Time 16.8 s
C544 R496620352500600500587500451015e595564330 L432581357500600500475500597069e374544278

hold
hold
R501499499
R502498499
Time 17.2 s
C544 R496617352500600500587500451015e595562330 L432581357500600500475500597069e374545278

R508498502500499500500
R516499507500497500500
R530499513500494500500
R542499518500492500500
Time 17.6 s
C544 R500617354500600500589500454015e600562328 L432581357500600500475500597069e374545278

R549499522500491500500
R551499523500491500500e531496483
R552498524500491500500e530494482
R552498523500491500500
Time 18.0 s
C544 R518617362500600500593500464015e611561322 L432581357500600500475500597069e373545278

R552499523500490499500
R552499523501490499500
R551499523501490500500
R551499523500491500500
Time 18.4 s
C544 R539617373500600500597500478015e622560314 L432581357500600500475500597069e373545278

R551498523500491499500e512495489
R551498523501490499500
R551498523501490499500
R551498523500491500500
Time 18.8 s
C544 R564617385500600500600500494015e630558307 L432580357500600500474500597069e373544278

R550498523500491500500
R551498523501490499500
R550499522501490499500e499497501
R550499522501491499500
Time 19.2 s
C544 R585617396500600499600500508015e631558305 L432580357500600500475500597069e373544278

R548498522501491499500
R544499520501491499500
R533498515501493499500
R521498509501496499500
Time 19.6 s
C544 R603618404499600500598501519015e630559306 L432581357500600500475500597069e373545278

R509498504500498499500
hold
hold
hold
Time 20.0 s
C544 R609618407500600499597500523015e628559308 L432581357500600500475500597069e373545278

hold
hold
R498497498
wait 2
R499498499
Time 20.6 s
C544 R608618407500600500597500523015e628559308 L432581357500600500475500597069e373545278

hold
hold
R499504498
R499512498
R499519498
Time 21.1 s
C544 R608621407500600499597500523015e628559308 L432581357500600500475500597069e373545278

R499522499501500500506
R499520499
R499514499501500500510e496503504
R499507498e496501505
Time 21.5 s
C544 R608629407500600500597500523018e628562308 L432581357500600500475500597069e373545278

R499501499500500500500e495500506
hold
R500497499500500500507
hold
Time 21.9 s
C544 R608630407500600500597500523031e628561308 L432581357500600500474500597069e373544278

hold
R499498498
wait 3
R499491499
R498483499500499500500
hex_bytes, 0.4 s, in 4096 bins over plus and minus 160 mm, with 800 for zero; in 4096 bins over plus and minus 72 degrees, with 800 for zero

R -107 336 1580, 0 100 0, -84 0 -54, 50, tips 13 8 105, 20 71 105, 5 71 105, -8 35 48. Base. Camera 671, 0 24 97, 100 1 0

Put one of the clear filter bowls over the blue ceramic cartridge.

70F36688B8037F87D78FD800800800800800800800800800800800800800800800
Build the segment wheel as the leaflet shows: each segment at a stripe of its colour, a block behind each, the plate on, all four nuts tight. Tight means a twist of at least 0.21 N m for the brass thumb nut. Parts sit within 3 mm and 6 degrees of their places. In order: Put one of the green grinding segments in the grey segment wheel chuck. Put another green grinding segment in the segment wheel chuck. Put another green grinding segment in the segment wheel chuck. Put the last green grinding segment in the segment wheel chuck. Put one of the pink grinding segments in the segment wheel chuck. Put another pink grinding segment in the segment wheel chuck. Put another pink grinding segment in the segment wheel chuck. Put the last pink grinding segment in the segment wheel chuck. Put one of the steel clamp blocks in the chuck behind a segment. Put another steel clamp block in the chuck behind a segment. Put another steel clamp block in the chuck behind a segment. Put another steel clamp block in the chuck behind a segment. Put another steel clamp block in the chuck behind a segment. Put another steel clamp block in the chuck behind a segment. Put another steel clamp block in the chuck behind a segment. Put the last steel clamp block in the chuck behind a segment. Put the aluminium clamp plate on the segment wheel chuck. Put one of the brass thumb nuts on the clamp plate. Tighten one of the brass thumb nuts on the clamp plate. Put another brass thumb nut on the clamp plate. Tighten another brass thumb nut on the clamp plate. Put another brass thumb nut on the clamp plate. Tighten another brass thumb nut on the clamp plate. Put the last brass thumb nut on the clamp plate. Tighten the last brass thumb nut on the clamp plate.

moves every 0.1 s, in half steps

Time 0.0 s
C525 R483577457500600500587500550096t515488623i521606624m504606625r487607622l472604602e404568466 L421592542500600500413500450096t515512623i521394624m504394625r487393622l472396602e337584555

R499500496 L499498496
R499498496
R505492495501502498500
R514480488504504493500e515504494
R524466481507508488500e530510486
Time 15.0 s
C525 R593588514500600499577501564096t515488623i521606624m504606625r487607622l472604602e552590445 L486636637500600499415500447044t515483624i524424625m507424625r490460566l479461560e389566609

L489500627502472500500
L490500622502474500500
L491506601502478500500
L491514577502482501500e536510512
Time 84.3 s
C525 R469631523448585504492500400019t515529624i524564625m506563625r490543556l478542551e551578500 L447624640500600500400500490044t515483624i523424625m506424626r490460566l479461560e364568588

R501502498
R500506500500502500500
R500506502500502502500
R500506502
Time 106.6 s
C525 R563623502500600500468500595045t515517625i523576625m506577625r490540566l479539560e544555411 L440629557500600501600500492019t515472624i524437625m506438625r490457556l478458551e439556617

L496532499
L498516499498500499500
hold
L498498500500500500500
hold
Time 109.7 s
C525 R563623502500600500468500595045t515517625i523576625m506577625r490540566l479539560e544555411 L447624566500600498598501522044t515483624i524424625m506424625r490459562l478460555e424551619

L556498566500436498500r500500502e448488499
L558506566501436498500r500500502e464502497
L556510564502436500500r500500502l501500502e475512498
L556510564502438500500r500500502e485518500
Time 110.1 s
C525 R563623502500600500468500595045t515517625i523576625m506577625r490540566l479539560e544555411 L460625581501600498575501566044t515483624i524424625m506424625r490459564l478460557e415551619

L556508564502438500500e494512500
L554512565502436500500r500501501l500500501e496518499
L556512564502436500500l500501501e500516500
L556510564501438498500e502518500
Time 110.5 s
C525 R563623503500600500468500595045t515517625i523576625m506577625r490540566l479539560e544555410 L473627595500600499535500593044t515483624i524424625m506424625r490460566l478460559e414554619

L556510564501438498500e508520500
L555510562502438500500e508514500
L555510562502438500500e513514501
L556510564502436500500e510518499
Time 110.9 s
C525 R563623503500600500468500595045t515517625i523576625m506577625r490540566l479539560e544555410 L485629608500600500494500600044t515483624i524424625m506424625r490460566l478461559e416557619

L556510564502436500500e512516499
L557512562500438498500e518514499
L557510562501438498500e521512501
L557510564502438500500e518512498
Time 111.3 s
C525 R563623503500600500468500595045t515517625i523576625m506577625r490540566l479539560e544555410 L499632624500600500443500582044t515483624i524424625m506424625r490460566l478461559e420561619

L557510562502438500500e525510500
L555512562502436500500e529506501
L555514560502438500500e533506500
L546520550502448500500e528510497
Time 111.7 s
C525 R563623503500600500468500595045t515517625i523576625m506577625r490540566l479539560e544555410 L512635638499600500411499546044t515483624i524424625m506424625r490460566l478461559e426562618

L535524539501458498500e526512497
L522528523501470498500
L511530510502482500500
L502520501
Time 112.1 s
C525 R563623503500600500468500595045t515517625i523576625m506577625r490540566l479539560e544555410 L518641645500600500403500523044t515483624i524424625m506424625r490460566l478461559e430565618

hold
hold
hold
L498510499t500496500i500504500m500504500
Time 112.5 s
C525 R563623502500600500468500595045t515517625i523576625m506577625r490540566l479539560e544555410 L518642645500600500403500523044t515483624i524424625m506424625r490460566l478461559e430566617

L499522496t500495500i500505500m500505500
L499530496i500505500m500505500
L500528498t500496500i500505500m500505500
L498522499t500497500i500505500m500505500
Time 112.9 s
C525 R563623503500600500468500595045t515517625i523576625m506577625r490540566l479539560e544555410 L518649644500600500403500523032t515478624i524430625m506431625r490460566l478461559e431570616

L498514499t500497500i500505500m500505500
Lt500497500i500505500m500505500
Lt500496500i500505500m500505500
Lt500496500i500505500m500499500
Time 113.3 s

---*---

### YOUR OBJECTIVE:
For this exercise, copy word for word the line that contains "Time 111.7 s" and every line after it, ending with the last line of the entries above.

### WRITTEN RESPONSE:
Time 111.7 s
C525 R563623503500600500468500595045t515517625i523576625m506577625r490540566l479539560e544555410 L512635638499600500411499546044t515483624i524424625m506424625r490460566l478461559e426562618

L535524539501458498500e526512497
L522528523501470498500
L511530510502482500500
L502520501
Time 112.1 s
C525 R563623503500600500468500595045t515517625i523576625m506577625r490540566l479539560e544555410 L518641645500600500403500523044t515483624i524424625m506424625r490460566l478461559e430565618

hold
hold
hold
L498510499t500496500i500504500m500504500
Time 112.5 s
C525 R563623502500600500468500595045t515517625i523576625m506577625r490540566l479539560e544555410 L518642645500600500403500523044t515483624i524424625m506424625r490460566l478461559e430566617

L499522496t500495500i500505500m500505500
L499530496i500505500m500505500
L500528498t500496500i500505500m500505500
L498522499t500497500i500505500m500505500
Time 112.9 s
C525 R563623503500600500468500595045t515517625i523576625m506577625r490540566l479539560e544555410 L518649644500600500403500523032t515478624i524430625m506431625r490460566l478461559e431570616

L498514499t500497500i500505500m500505500
Lt500497500i500505500m500505500
Lt500496500i500505500m500505500
Lt500496500i500505500m500499500
Time 113.3 s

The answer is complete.